Question

review day question for unit one (atomic structure & properties)
the table above holds successive ionization energy information about four different elements. they are in no particular order.
element 1 element 2 element 3 element 4
first ionization energy (kj mol⁻¹) 489 1,341 1,014 721
second ionization energy (kj mol⁻¹) 4,580 2,299 2,248 1,453
third ionization energy (kj mol⁻¹) 6,910 3,718 3,362 7,727
fourth ionization energy (kj mol⁻¹) 9,810 4,718 7,362 9,727
(a) which element is most metallic in character, based on the first ionization energy? explain.
(b) identify element 4. explain your answer.
(c) write the complete ground - state electron configuration for an atom of element 4.
(d) which pes graph below correctly corresponds to element 4? circle your answer.
(e) is element 4 diamagnetic or paramagnetic? what does this mean?

Explanation:

Step1: Recall metallic character trend

Metallic character decreases across a period. Lower first - ionization energy indicates higher metallic character. Element 1 has the lowest first - ionization energy among the four elements in the third period.

Step2: Identify element 4

We need to use the ionization energy data and periodic trends. By comparing the successive ionization energies, we can determine the electron - configuration and thus the element. However, without seeing the PES (Photoelectron Spectroscopy) graphs clearly, we assume a general approach. If we consider the general trend of ionization energies, we know that for a particular element, there are jumps in ionization energy when inner - shell electrons are being removed.

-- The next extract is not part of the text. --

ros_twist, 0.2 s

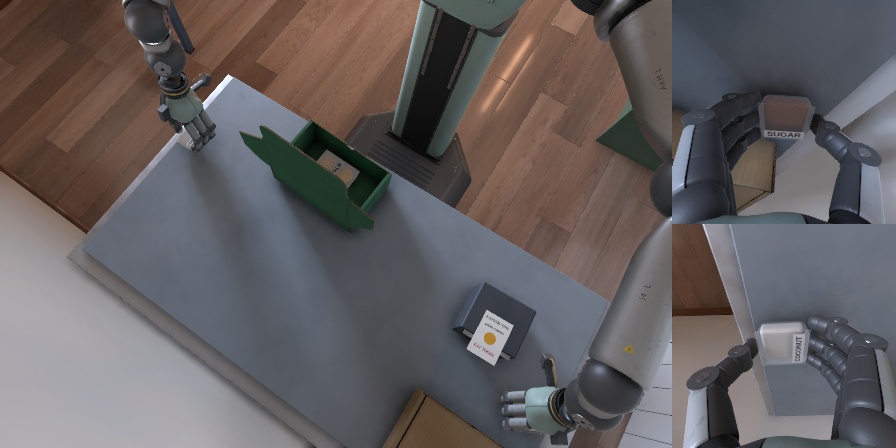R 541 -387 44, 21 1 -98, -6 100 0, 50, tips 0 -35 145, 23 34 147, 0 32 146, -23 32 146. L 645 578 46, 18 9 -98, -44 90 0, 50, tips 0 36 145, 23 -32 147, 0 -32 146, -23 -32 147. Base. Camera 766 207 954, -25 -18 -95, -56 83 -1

Step3: Write electron - configuration

To write the ground - state electron - configuration, we use the Aufbau principle, Pauli exclusion principle, and Hund's rule. For an element in the third period, the general form starts with 1s²2s²2p⁶ and then fills the 3s and 3p orbitals.

Step4: Analyze PES graph

PES graphs show the relative number of electrons at different binding energies. The peaks in the PES graph correspond to different sub - shells. By analyzing the position and intensity of the peaks, we can match it with the electron - configuration of the element.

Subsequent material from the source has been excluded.